Further, to entertain review of decisions made in such matters during military rule will open a floodgate because hundreds, if not thousands, of similar cases were in like manner decided administratively without regard to the doctrine of separation of functions since no constitution was then in operation.
Secondly, such a review by this Court would border on, or almost amount to a violation of Article 97 (a) of the present Constitution which provides that:
“No executive, legislative, judicial or administrative action taken by the People’s Redemption Council or by any persons, whether military or civilian in the name of that Council pursuant to any of its decrees shall be questioned in any proceedings whatsoever; and, accordingly, shall not be lawful for any court or other tribunal to make any order or grant any remedy or relief in respect of any such act.”

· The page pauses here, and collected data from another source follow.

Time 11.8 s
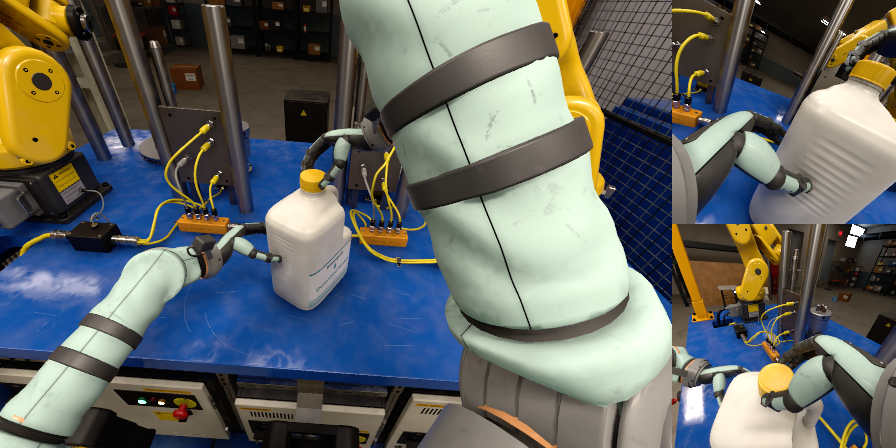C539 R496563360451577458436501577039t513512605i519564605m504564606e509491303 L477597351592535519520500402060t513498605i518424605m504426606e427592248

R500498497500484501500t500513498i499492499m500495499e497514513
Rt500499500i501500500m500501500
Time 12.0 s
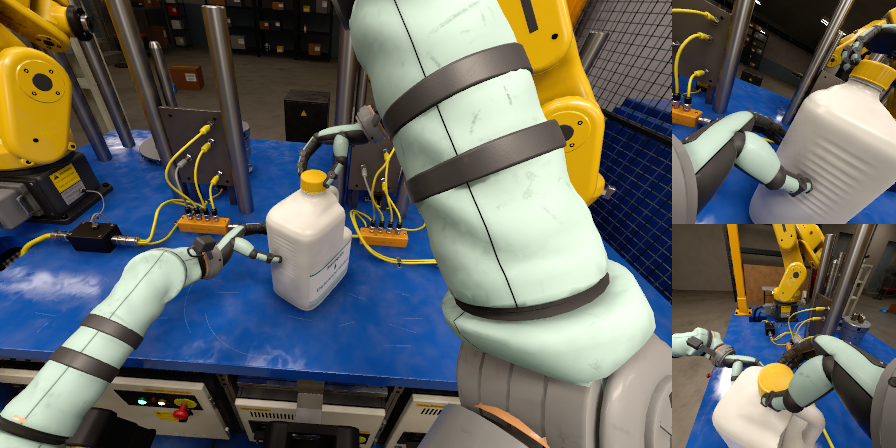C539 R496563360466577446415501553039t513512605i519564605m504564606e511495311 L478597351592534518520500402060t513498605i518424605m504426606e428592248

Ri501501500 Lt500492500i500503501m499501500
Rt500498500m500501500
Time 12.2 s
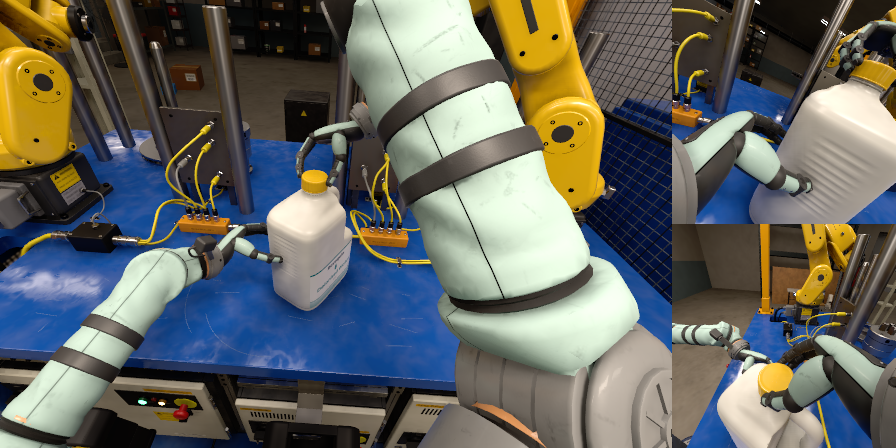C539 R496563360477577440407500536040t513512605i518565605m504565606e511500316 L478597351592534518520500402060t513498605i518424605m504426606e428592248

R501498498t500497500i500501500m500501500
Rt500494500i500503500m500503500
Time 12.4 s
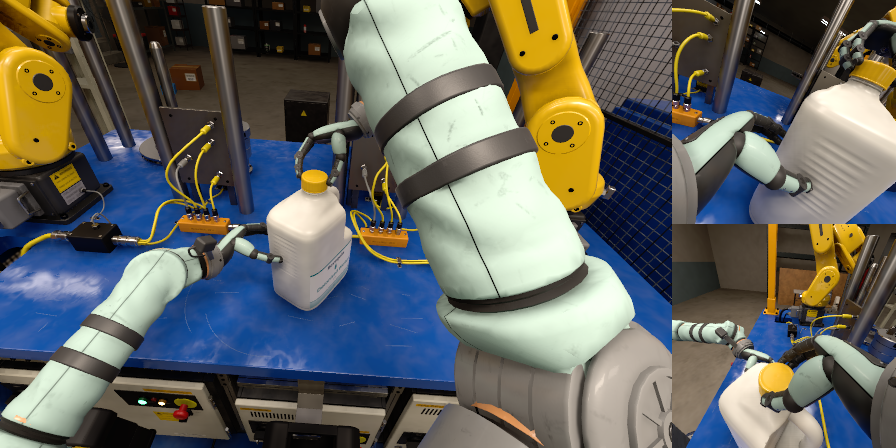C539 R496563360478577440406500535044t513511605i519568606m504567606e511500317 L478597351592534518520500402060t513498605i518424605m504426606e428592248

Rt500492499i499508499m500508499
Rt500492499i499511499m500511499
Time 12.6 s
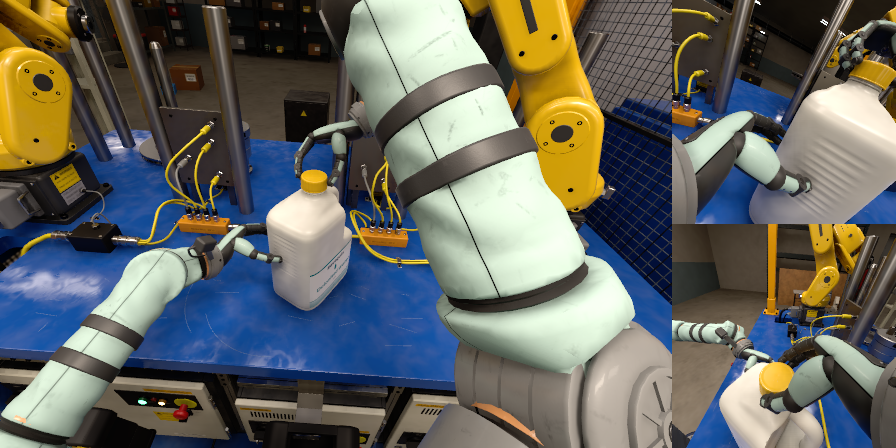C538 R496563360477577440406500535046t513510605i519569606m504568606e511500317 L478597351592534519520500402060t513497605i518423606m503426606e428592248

In view of the foregoing, it is our opinion that the ruling of the Chambers Justice be, and the same is hereby reversed, the petition denied, the peremptory writ quashed and the decision ordered enforced with costs against the appellee. And it is so ordered.
Petition denied.
MR. JUSTICE JANGABA dissents.
I have considered that the holding of the Chambers Justice in this matter is sound and commendable for all it says: that the Ministry of Justice is without jurisdiction to hear and determine Labour matters arising from labor relations, nor does it have it with respect to awarding general damages which is exclusively an affair for the jury; and when the enforcement of the illegal judgment of that Ministry, or of any other illegal judgment has not been complete, prohibition will lie to restrain its further enforcement.
The Justice Ministry had a duty to properly advise both the Executive and the party litigants of its lack of jurisdiction in the matter, rather than assume an illegal jurisdiction and attempt to enforce an illegal judgment. The Justice Ministry is supposed to set a better example in such matters as this one.
I am therefore convinced that some successors of ours will certainly decide to ride with the prudence of my judgment in this matter.
Hence, I respectfully register this dissent for the benefit of posterity, and for the sake of my own conscience built out of an understanding of the laws of this jurisdiction.